An execution context is a CPU register state

Execution context example 1

The {set,long}jmp(3) library functions

  1. setjmp: save current state

  2. longjmp: restore saved register state

demo

example use of {set,long}jmp

Execution context example 2

Threads in a program

  1. Threads share: address space (heap, code, static data)

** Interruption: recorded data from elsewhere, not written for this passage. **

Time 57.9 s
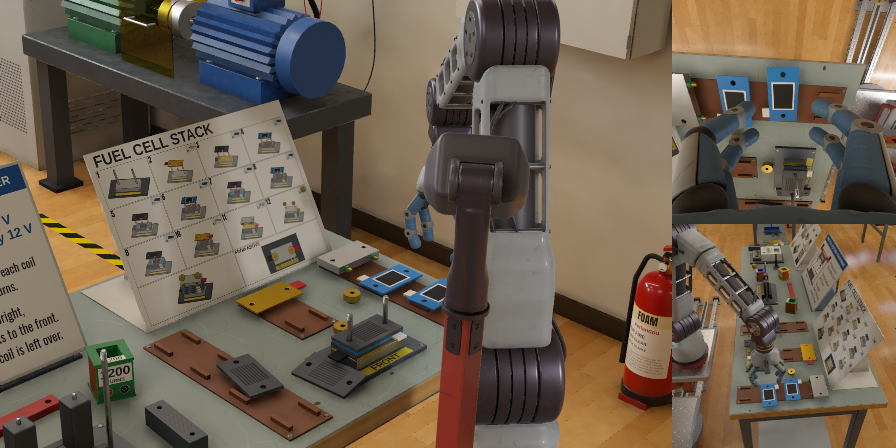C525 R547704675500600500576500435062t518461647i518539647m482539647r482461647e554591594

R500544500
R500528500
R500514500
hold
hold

  2. Threads have their own: stack (register ptr) registers, IP

Kernelspace and userspace

Kernelspace and userspace are distinct execution contexts

  • Primary difference: privilege level

Kernelspace and userspace

Normal programs run in userspace

Kernelspace is the privileged execution context

  1. Registers, stack, memory are familiar

  2. Key difference: CPU capabilities are unrestricted

Kernelspace simplification

Kernelspace execution context can be further subdivided

  1. Kernel code may be running on behalf of a particular userspace process

  2. Other kernel code runs on its own behalf

Definition of a context switch

  1. A capture of the CPU register state

  2. A load of a saved CPU register state

Context switching and the kernel

Switching to kernel context is like other context switches

  1. Main difference: privileges escalated

  2. Switching back to userspace is similar but privilegs are dropped

Note on terminology

The term "context switch" is sometimes used to refer to task-switching

  1. Each task-switch involves several context switches

Definition of re-entrancy

"A computer program or subroutine is called reentrant if multiple invocations can safely run concurrently on multiple processors" (source)

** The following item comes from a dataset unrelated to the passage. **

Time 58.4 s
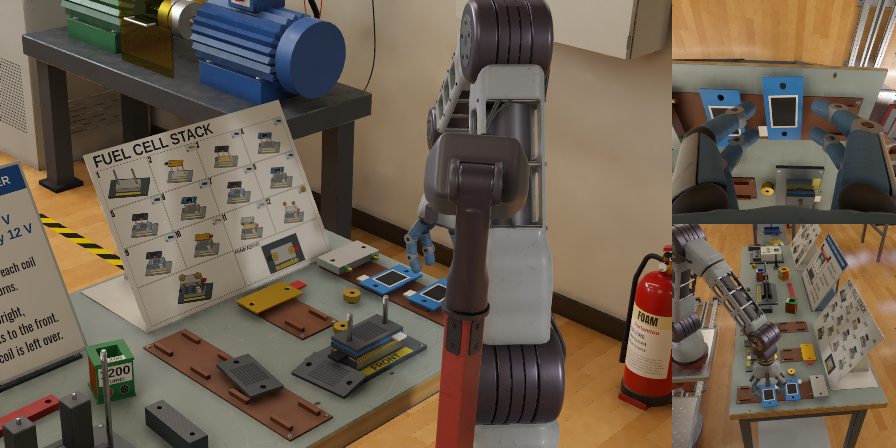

  1. Important concept for kernel code

Introducing the struct task_struct

This is Linux's Process Control Block (PCB)

  1. each kernel pid has unique struct task_struct

demo

A quick look at include/linux/sched.h

Introducing the current macro

Refers to struct task_struct of process in current execution context

demo

A quick look at three files:

  1. riscv64: arch/riscv/include/asm/current.h

  2. arm64: arch/arm64/include/asm/current.h

  3. x86: arch/x86/include/asm/current.h

The meaning of pid

kernelspace name userspace name
pid tid
tgid pid

demo

see get{p,t}id(2) in kernel/sys.c

Simplified getpid(2) call stack

getpid(2) calls functions

... namespaces are taken into account

... locking is done

task_pid_nr() { ... tsk->pid ... }

The pid/tgid distinction

Why do we have different names?

History of tgid: the dilema

Before Linux 2.6, there were only pids

  1. The clone(2) call could share address space between processes

  2. This allowed thread-like behavior

  3. These processes were too independent

    1. Example: no shared signals

History of tgid: the proposal

NPTL implements threads as specified by POSIX

  1. This required both userspace and kernelspace changes

History of tgid: userspace changes

  1. The C library was hardened for concurrency

  2. The C library introduced the tid concept

  3. The tid subdivides a pid

History of tgid: kernelspace changes

  1. The kernel introduced the tgid concept

  2. The tgid groups kernel pids together

History of tgid: present day

Each pid corresponds to unique struct task_struct

  1. The tgid and pid values are stored here

Syscalls: are they necessary?

Can a program do anything useful without making any syscalls?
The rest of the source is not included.